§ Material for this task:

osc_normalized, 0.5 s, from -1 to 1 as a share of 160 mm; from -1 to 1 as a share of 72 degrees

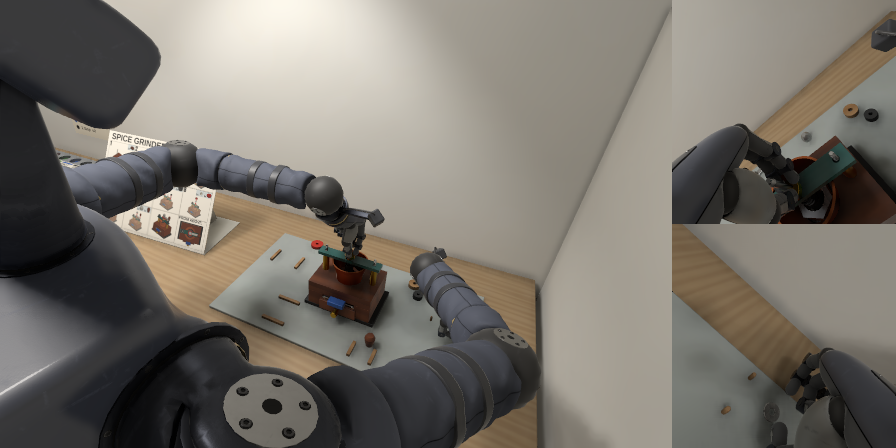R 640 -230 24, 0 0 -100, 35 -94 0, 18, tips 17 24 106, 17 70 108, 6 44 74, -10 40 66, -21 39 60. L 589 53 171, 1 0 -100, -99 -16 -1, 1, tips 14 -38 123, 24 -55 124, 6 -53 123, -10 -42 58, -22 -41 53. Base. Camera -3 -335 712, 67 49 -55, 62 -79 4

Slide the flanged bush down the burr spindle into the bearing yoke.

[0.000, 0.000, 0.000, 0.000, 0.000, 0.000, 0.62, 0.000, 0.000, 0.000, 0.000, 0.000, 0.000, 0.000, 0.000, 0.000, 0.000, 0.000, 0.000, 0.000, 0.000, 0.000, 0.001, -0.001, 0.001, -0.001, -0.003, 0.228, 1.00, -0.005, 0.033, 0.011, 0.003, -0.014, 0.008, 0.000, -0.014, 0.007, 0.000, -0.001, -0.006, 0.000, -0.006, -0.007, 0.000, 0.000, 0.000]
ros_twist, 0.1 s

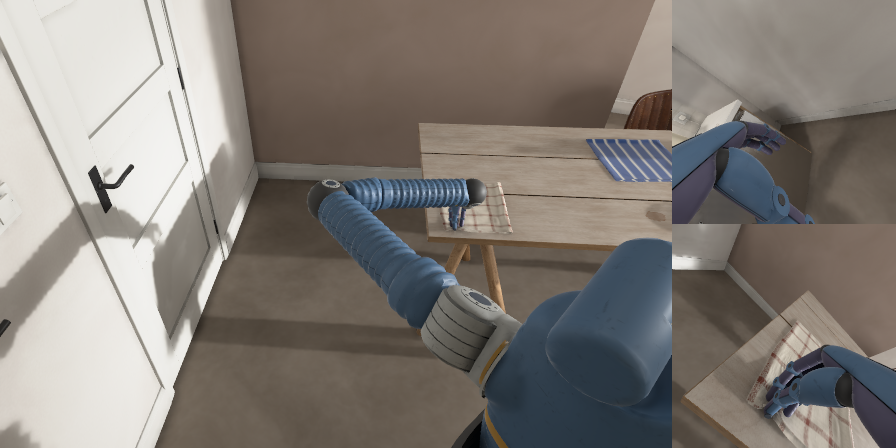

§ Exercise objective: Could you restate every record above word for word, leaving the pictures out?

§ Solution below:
osc_normalized, 0.5 s, from -1 to 1 as a share of 160 mm; from -1 to 1 as a share of 72 degrees

R 640 -230 24, 0 0 -100, 35 -94 0, 18, tips 17 24 106, 17 70 108, 6 44 74, -10 40 66, -21 39 60. L 589 53 171, 1 0 -100, -99 -16 -1, 1, tips 14 -38 123, 24 -55 124, 6 -53 123, -10 -42 58, -22 -41 53. Base. Camera -3 -335 712, 67 49 -55, 62 -79 4

Slide the flanged bush down the burr spindle into the bearing yoke.

[0.000, 0.000, 0.000, 0.000, 0.000, 0.000, 0.62, 0.000, 0.000, 0.000, 0.000, 0.000, 0.000, 0.000, 0.000, 0.000, 0.000, 0.000, 0.000, 0.000, 0.000, 0.000, 0.001, -0.001, 0.001, -0.001, -0.003, 0.228, 1.00, -0.005, 0.033, 0.011, 0.003, -0.014, 0.008, 0.000, -0.014, 0.007, 0.000, -0.001, -0.006, 0.000, -0.006, -0.007, 0.000, 0.000, 0.000]
ros_twist, 0.1 s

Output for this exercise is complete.